Uptake and transport of mineral nutrients

Plants obtain their carbon and most of their oxygen from CO2 in the atmosphere.

However, they obtain remaining nutritional requirements from minerals and water (for hydrogen)

Unlike water, all minerals cannot be passively absorbed by the roots.

Two factors account for this: (i) minerals are present in the soil as charged particles (ions) which cannot move across cell membranes and (ii) the concentration of minerals in the soil is usually lower than the concentration of minerals in the root.

Therefore, most minerals must enter the root by active absorption into the cytoplasm of epidermal cells.

This needs energy in the form of ATP.

The active uptake of ions is partly responsible for the water potential gradient in roots, and therefore for the uptake of water by osmosis.

Some ions also move into the epidermal cells passively.

Ions are absorbed from the soil by both passive and active transport.

Specific proteins in the membranes of root hair cells actively pump ions from the soil into the cytoplasms of the epidermal cells.

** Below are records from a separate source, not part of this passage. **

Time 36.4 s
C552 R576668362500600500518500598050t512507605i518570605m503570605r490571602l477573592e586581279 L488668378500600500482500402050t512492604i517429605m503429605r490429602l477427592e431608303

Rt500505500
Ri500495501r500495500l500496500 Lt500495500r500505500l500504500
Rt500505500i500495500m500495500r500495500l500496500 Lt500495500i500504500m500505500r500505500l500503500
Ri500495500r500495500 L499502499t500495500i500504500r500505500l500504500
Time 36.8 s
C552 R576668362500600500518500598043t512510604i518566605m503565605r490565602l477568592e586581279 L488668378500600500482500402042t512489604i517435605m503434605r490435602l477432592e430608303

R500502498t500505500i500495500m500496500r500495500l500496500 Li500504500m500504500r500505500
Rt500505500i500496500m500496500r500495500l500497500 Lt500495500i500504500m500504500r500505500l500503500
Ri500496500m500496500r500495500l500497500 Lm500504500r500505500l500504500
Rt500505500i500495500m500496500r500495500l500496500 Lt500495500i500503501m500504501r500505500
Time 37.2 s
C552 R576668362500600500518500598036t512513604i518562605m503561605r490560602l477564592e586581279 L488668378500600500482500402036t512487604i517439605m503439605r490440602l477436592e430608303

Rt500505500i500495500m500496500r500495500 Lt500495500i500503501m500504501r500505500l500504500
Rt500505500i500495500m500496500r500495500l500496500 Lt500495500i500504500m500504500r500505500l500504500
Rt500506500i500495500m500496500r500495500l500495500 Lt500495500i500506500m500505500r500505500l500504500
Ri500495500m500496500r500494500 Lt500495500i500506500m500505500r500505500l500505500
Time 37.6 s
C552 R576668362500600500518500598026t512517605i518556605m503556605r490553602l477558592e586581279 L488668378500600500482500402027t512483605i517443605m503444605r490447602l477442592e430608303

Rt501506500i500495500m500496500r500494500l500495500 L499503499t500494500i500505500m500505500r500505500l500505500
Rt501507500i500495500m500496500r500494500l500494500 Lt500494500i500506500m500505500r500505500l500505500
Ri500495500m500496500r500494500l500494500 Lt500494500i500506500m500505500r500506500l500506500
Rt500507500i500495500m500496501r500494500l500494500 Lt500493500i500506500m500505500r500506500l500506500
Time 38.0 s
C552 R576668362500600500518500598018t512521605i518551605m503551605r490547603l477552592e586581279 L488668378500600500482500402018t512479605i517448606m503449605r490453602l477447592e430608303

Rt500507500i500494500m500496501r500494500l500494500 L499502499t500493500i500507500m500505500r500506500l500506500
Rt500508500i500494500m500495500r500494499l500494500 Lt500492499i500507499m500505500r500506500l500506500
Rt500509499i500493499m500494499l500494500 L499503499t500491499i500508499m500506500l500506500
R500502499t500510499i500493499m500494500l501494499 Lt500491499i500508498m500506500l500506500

Like all cells, the endodermal cells have many transport proteins embedded in their plasma membrane; they allow some solutes to cross the membrane, but not others.

Transport proteins of endodermal cells are control points, where a plant adjusts the quantity and types of solutes that reach the xylem.

Note that the root endodermis because of the layer of suberin has the ability to actively transport ions in one direction only.